Refém do “Caso Master”, Banco de Brasília amarga desvalorização histórica de 92% e precisa de R$ 8,8 bilhões para neutralizar prejuízos; balanço financeiro segue atrasado
O Banco de Brasília (BRB) enfrenta o momento mais turbulento de sua história de mercado. As ações da instituição financeira encerraram a última sexta-feira (3) cotadas a R$ 3,02. O valor representa um verdadeiro derretimento de aproximadamente 92% em relação ao preço registrado há cinco anos, quando os papéis eram negociados na casa dos R$ 38.
A desvalorização histórica, que coloca o BRB com uma das maiores perdas entre os bancos brasileiros no período, acentuou-se após os desdobramentos da Operação Compliance Zero da Polícia Federal (PF). A investigação colocou o BRB no centro de um suposto esquema de corrupção bilionário envolvendo o Banco Master.
Da máxima histórica ao colapso na Bolsa
A trajetória das ações do BRB na Bolsa de Valores desenhou uma linha de extremos nos últimos anos:
- 2017: Os papéis eram negociados perto de R$ 1,46.

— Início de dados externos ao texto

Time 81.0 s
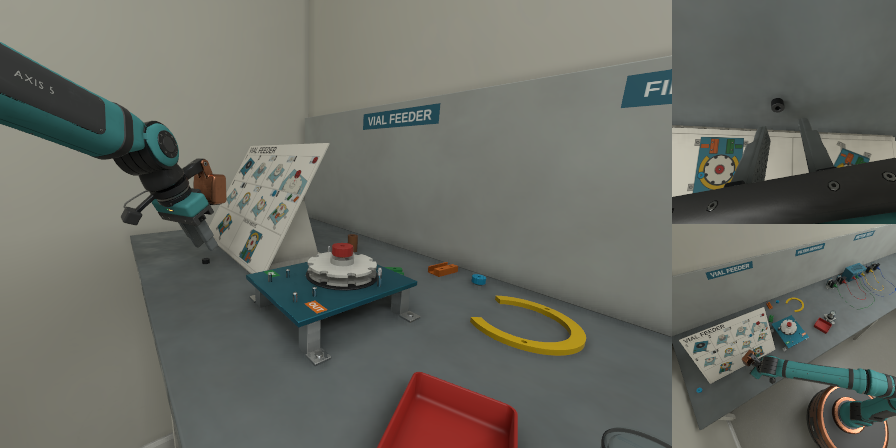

- Janeiro de 2021: Impulsionadas por uma forte estratégia de expansão e presença de mercado sob a gestão do então presidente Paulo Henrique Costa, as ações atingiram a máxima histórica de R$ 107,69.
- Julho de 2026: Após sucessivas perdas, o valor recuou para R$ 3,02.
Para o investidor que adquiriu os papéis do banco estatal no auge de sua valorização, em 2021, o prejuízo acumulado hoje já supera a marca de 97%.
[Jan 2021] R$ 107,69 (Máxima histórica na gestão de expansão)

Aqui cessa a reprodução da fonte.